The one significant bright spot this year is that strong rains have brought an absolute bumper season. In northern Victoria herd sizes are up five per cent. Milk solids sold per cow are up eight per cent. There has been a 16 per cent increase in the average milk price, and 90 per cent of the farms surveyed by Agriculture Victoria reported a positive return on total assets up 40 per cent from last year.

But the outlook for the dairy industry in Australia and in Indi is indeed difficult. The industry is undergoing a significant restructure. In north-east Victoria the failure of Murray Goulburn Co-operative that began in 2016 had a serious impact on farmers, communities and our confidence in the Kiewa, Ovens and King valleys. Just last week Bega bought Lion Dairy for half a billion dollars. These huge shifts are part of a broad trend towards corporatisation of the dairy sector that raises huge challenges for family owned farms.

These huge challenges have been met head-on by one particular community—our community in the Alpine Valleys who have created their own cooperative, Mountain Milk. I pay tribute to the chairperson of that group, Stuart Crosthwaite. That group are committed to their cows and to the environment. The nature of dairy in the north-east valleys depends on family farmers such as those in Mountain Milk, because the physical presence of the valleys makes it hard to reach corporate scale. This means our local dairy farms are having to compete against massive corporate operations. On top of that, the outlook for trade with China both in dairy products and dairy heifers is obviously uncertain.

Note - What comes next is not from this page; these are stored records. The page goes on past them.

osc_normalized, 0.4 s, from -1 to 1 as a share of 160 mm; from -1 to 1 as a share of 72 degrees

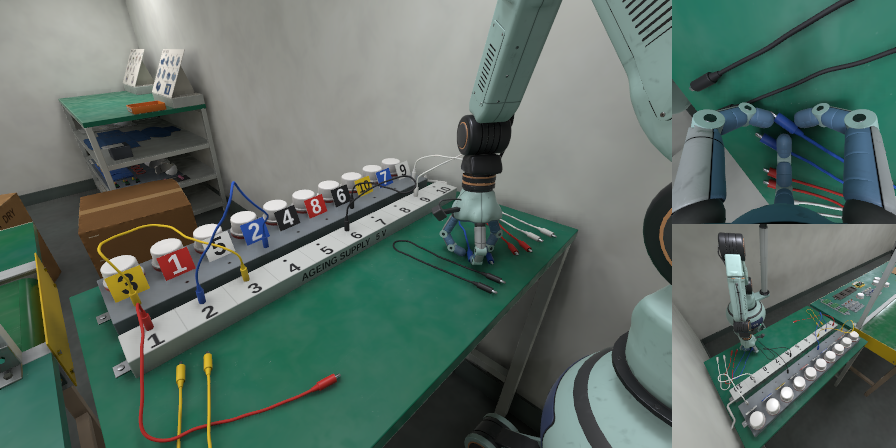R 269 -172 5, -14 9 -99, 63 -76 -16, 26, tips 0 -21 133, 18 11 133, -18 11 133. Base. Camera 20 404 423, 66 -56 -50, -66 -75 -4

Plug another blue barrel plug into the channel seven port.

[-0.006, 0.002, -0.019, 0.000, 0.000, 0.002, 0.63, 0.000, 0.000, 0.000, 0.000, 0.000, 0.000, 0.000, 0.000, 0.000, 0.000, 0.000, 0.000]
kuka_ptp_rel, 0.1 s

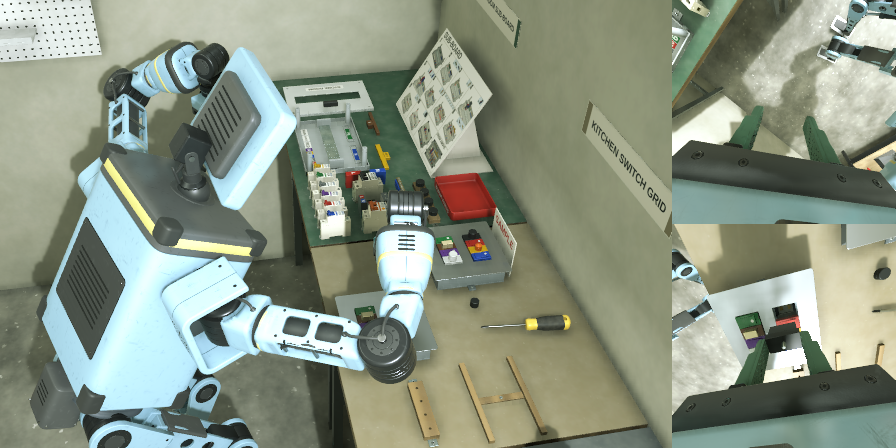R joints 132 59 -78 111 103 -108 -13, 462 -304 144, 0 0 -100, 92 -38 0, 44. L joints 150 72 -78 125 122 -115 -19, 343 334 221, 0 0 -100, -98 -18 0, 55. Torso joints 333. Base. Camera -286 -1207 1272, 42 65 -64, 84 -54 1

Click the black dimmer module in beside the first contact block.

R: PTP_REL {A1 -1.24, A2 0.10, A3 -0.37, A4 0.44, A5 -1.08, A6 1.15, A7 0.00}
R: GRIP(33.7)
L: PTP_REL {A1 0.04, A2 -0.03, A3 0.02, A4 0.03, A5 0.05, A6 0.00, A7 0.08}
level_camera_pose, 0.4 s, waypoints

The CSIRO projects that spring rainfall may decline in the Ovens Murray region by 36 per cent—all of this in an environment where the milk price has barely moved in years and where costs increasingly outstrip revenues.

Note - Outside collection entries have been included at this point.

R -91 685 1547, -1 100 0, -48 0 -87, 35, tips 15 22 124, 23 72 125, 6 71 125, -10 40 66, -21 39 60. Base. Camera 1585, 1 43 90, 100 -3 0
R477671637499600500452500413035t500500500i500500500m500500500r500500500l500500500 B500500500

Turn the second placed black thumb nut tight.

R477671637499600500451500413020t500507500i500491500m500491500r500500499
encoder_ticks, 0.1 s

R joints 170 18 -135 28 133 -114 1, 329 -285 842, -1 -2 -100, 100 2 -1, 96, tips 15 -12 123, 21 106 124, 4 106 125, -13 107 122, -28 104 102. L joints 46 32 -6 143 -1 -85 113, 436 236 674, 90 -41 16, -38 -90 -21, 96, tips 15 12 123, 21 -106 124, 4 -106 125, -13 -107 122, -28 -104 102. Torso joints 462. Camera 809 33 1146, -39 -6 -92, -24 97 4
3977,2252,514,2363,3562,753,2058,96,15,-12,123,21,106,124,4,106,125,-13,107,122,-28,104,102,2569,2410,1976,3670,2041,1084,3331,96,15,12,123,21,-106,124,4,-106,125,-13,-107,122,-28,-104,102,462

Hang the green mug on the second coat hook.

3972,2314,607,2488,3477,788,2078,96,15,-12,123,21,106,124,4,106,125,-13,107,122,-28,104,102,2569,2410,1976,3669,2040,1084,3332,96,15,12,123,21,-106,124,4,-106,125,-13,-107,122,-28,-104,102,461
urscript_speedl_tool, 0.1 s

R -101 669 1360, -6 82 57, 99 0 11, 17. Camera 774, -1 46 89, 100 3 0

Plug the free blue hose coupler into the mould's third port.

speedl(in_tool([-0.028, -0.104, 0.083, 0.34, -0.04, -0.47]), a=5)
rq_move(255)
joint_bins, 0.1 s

In 2019 the National Dairy Farmer Survey showed that just 270 among 800 farmers felt positive about their industry’s future. This was the sixth successive survey revealing declining sentiment in most dairy regions. The Australian dairy industry is the best in the world and we cannot let it wither. I believe the consultations held by John Brumby will play an important role in building a profitable, confident and united industry. In September, after a nationwide collaboration involving more than 1,500 farmers, processors, retailers and investors, Mr Brumby published the Australian Dairy Plan. That plan aims to reform the sector to increase profitability, produce an extra one billion litres of milk and restructure the dairy sector’s organisation.

I know that some dairy farmers are sceptical of the process or have lost faith entirely, but if we are truly to transform Australian dairy into a sustainable and profitable industry now and in the future then we need to come together in good faith to implement a comprehensive strategy. We need government to come to the table on making sure purchasers are paying a fair farm gate price. We need to do all we can to stabilise the climate and support our dairy farmers to adapt to the changes that are locked in. Dairy is the lifeblood of so many communities in regional Australia. We must do all we can to make sure it stays that way.